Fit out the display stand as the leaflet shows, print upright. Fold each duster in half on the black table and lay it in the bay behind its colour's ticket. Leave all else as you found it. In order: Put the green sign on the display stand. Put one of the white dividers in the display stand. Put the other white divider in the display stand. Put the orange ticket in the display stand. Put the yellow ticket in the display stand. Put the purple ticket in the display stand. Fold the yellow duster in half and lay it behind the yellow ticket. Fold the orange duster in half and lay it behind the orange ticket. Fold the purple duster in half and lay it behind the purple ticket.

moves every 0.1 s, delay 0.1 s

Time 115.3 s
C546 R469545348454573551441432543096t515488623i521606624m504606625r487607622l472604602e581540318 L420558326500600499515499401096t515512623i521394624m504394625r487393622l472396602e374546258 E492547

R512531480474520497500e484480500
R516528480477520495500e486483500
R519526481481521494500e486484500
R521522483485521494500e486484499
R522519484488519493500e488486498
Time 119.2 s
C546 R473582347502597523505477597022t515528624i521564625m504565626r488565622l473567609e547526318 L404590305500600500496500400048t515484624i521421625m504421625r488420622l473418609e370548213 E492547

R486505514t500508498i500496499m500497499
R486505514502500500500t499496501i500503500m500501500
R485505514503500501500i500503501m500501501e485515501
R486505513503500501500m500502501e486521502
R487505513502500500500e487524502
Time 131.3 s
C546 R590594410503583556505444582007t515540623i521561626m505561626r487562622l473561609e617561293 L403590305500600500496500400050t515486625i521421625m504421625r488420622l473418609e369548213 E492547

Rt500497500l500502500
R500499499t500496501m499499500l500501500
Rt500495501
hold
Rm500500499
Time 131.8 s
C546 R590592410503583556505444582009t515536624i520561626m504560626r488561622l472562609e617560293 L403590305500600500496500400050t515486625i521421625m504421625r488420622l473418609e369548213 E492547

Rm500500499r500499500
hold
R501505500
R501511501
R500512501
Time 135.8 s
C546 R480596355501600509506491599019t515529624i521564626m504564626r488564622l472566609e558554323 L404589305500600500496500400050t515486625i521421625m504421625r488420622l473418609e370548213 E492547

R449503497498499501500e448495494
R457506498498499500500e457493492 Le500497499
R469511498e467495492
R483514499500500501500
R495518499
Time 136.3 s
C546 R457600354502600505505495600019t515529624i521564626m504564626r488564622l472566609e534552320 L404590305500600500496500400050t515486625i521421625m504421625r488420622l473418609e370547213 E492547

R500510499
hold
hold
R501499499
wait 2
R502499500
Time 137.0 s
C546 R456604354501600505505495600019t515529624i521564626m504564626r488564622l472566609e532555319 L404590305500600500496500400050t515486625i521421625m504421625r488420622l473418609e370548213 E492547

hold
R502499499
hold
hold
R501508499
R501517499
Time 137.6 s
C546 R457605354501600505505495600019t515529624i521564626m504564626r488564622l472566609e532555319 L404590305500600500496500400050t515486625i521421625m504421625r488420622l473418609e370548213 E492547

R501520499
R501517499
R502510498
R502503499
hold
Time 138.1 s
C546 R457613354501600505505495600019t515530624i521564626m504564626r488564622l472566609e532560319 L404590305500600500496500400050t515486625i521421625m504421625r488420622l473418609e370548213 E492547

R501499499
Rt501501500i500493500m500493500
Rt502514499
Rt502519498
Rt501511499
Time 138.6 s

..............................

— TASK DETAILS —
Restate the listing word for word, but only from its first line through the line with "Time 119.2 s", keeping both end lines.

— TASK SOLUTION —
Fit out the display stand as the leaflet shows, print upright. Fold each duster in half on the black table and lay it in the bay behind its colour's ticket. Leave all else as you found it. In order: Put the green sign on the display stand. Put one of the white dividers in the display stand. Put the other white divider in the display stand. Put the orange ticket in the display stand. Put the yellow ticket in the display stand. Put the purple ticket in the display stand. Fold the yellow duster in half and lay it behind the yellow ticket. Fold the orange duster in half and lay it behind the orange ticket. Fold the purple duster in half and lay it behind the purple ticket.

moves every 0.1 s, delay 0.1 s

Time 115.3 s
C546 R469545348454573551441432543096t515488623i521606624m504606625r487607622l472604602e581540318 L420558326500600499515499401096t515512623i521394624m504394625r487393622l472396602e374546258 E492547

R512531480474520497500e484480500
R516528480477520495500e486483500
R519526481481521494500e486484500
R521522483485521494500e486484499
R522519484488519493500e488486498
Time 119.2 s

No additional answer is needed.